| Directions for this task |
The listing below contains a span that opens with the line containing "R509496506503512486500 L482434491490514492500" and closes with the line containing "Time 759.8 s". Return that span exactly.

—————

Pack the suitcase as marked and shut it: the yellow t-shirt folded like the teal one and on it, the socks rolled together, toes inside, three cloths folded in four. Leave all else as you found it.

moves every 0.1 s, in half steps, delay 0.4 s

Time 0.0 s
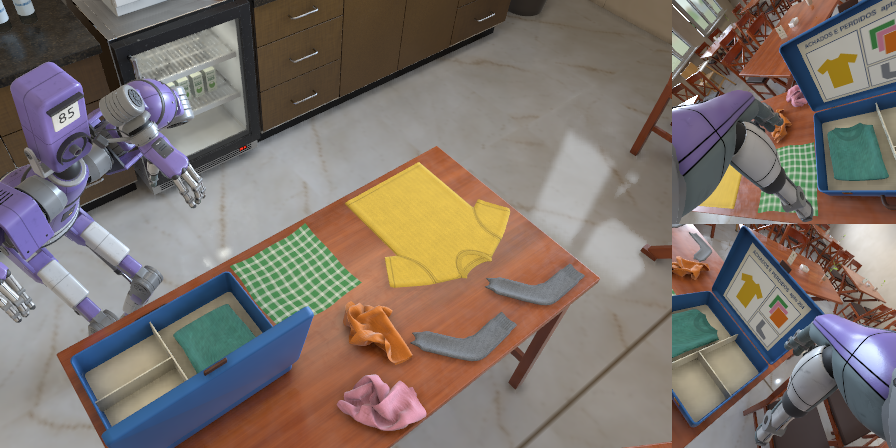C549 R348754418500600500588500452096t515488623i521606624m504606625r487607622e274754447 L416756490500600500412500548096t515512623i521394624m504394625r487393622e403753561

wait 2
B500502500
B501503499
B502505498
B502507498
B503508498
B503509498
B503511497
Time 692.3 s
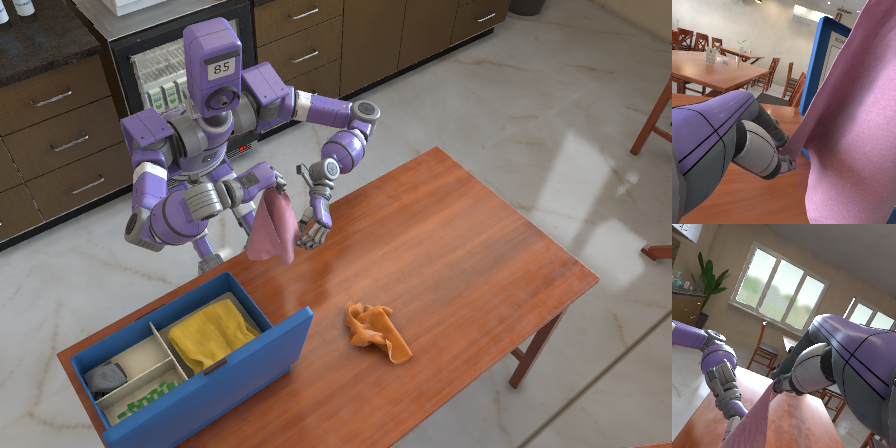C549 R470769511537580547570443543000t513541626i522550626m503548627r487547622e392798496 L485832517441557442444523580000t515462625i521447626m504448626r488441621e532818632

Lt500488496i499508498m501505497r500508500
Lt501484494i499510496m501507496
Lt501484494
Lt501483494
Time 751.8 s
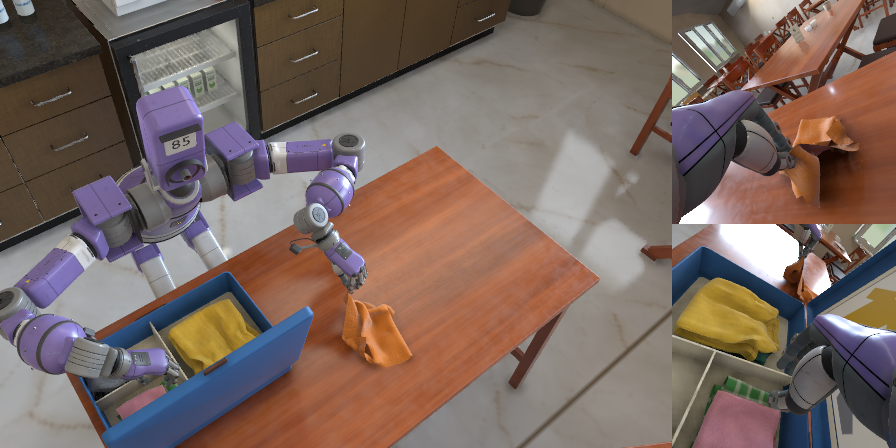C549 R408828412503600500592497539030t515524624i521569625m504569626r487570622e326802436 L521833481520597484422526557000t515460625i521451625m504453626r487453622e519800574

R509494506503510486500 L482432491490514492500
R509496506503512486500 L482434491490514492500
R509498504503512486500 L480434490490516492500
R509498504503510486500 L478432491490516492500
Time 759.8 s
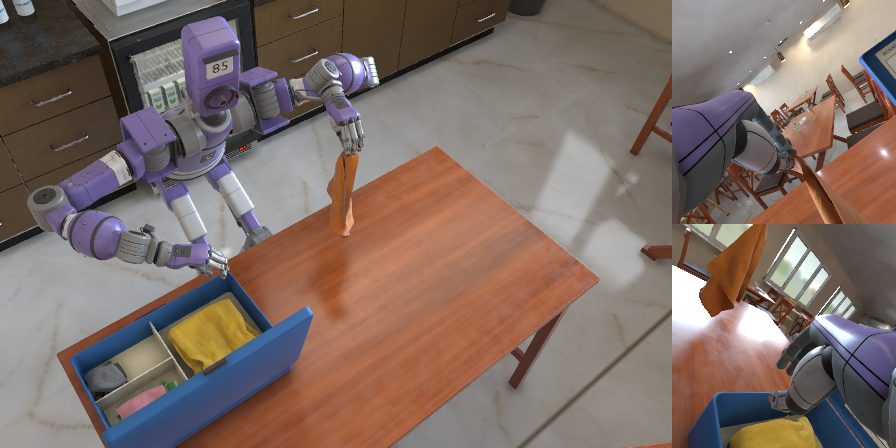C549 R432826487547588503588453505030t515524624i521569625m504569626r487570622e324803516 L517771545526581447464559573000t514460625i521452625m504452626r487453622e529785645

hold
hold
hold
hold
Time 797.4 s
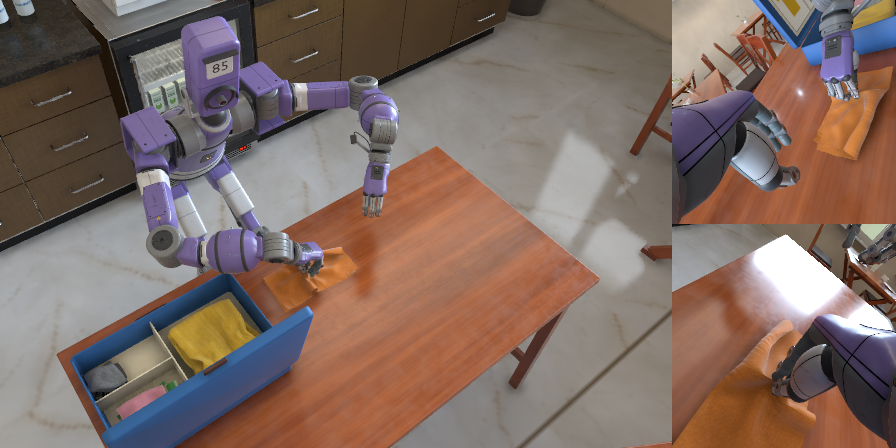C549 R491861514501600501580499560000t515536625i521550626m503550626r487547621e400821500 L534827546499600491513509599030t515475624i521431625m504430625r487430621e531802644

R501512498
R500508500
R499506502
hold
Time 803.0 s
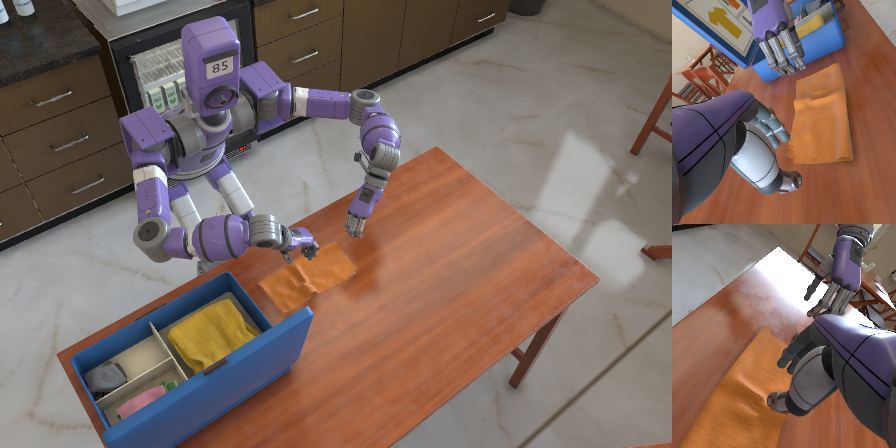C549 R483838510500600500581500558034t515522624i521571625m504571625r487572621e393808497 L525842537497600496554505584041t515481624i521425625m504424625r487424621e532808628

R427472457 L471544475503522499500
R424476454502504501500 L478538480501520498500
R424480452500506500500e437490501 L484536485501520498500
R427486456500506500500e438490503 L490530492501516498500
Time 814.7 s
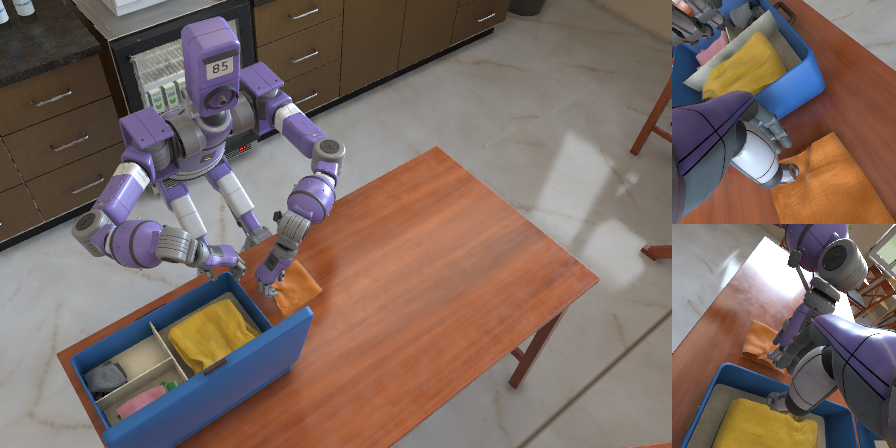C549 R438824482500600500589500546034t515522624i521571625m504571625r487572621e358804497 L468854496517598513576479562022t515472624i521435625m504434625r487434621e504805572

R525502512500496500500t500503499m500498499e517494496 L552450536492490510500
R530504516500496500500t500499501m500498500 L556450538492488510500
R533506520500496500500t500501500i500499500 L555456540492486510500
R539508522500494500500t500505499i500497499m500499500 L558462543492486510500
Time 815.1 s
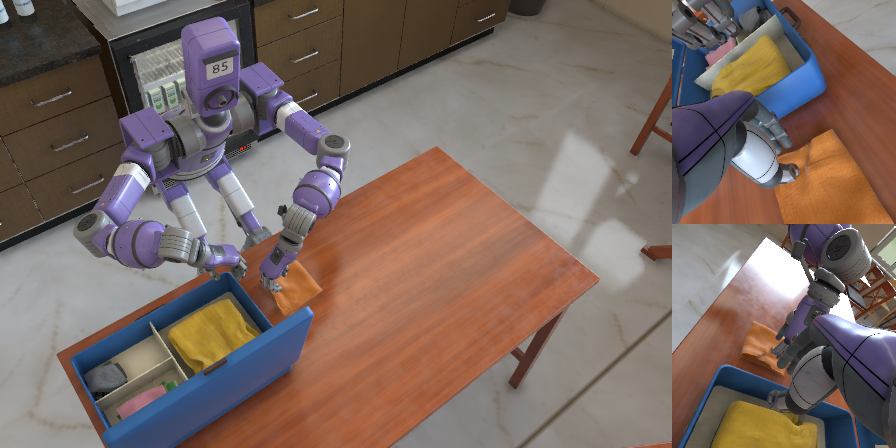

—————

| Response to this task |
R509496506503512486500 L482434491490514492500
R509498504503512486500 L480434490490516492500
R509498504503510486500 L478432491490516492500
Time 759.8 s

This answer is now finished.